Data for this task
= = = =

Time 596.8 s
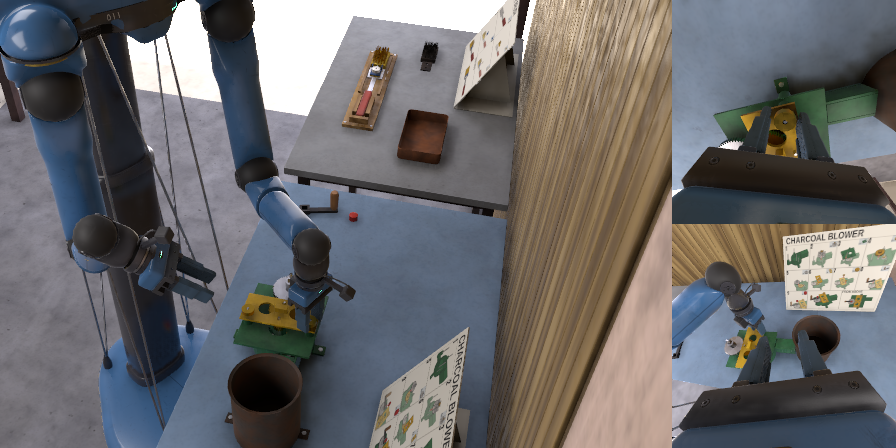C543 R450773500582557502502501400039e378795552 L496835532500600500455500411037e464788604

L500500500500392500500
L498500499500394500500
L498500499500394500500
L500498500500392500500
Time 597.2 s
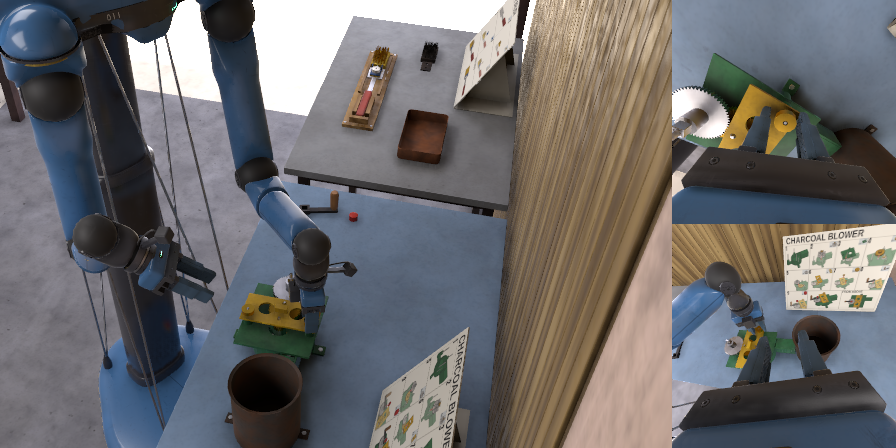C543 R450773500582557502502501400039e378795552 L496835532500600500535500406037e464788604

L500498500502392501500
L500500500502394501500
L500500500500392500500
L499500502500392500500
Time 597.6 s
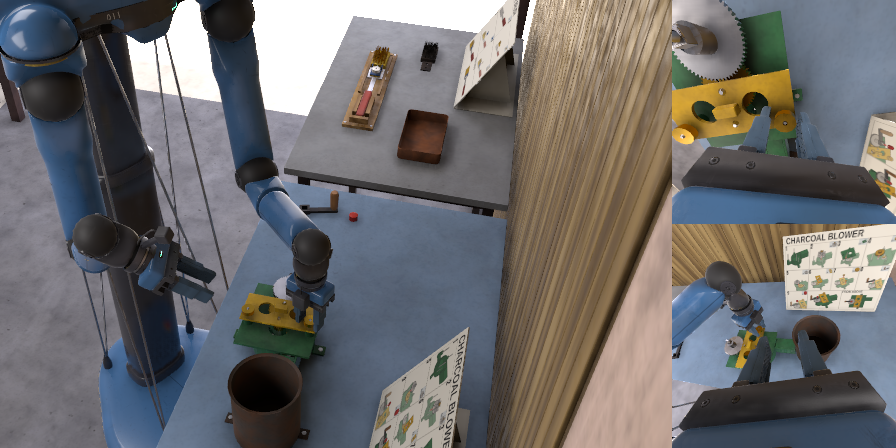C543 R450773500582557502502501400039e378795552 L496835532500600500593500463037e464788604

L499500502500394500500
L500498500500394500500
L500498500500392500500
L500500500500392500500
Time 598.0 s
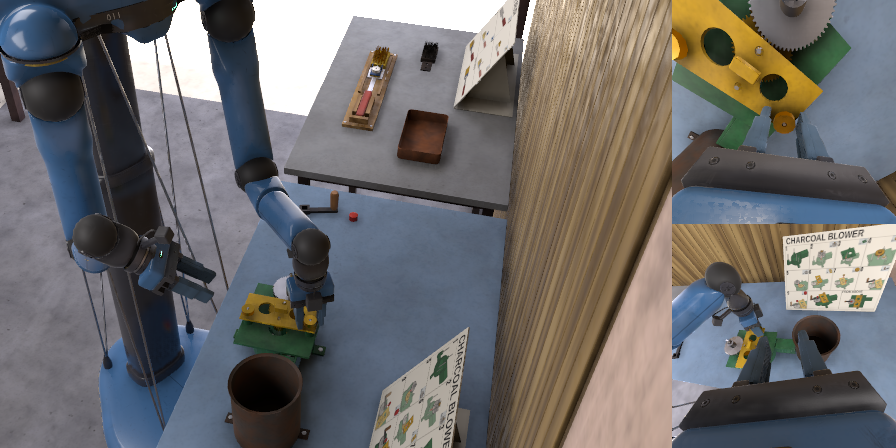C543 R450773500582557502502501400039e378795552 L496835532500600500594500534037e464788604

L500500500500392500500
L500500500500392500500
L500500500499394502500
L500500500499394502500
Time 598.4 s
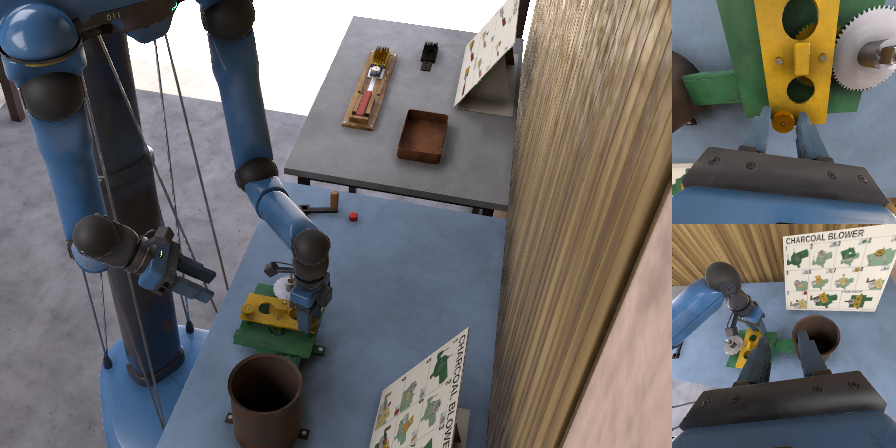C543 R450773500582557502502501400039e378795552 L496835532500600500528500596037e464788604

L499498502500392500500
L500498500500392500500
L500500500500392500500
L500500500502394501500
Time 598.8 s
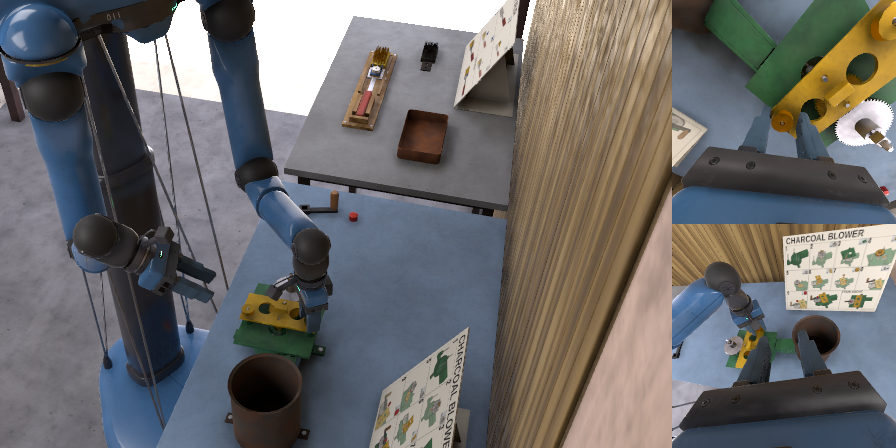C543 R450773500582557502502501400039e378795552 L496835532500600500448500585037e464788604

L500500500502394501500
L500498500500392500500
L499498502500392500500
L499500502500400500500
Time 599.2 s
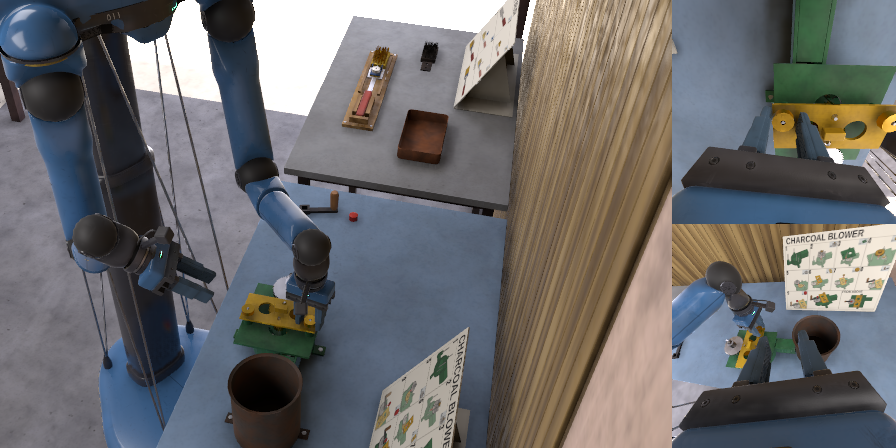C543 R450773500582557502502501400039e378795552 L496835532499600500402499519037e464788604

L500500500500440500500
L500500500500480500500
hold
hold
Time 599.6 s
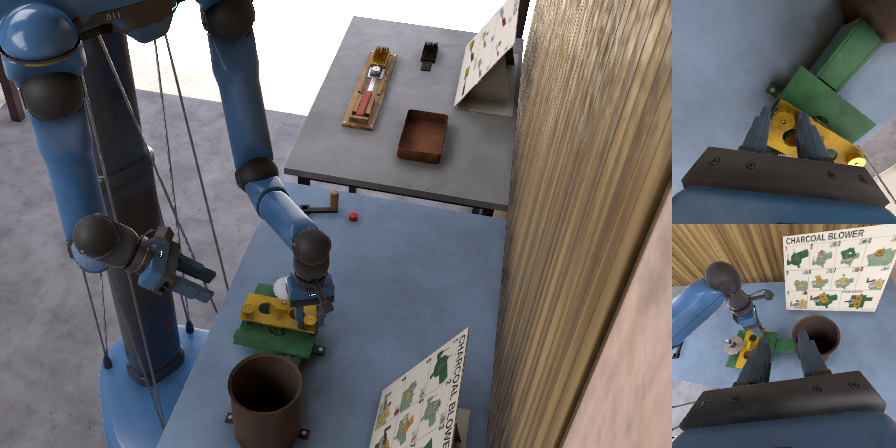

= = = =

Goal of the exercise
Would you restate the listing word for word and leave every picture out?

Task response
Time 596.8 s
C543 R450773500582557502502501400039e378795552 L496835532500600500455500411037e464788604

L500500500500392500500
L498500499500394500500
L498500499500394500500
L500498500500392500500
Time 597.2 s
C543 R450773500582557502502501400039e378795552 L496835532500600500535500406037e464788604

L500498500502392501500
L500500500502394501500
L500500500500392500500
L499500502500392500500
Time 597.6 s
C543 R450773500582557502502501400039e378795552 L496835532500600500593500463037e464788604

L499500502500394500500
L500498500500394500500
L500498500500392500500
L500500500500392500500
Time 598.0 s
C543 R450773500582557502502501400039e378795552 L496835532500600500594500534037e464788604

L500500500500392500500
L500500500500392500500
L500500500499394502500
L500500500499394502500
Time 598.4 s
C543 R450773500582557502502501400039e378795552 L496835532500600500528500596037e464788604

L499498502500392500500
L500498500500392500500
L500500500500392500500
L500500500502394501500
Time 598.8 s
C543 R450773500582557502502501400039e378795552 L496835532500600500448500585037e464788604

L500500500502394501500
L500498500500392500500
L499498502500392500500
L499500502500400500500
Time 599.2 s
C543 R450773500582557502502501400039e378795552 L496835532499600500402499519037e464788604

L500500500500440500500
L500500500500480500500
hold
hold
Time 599.6 s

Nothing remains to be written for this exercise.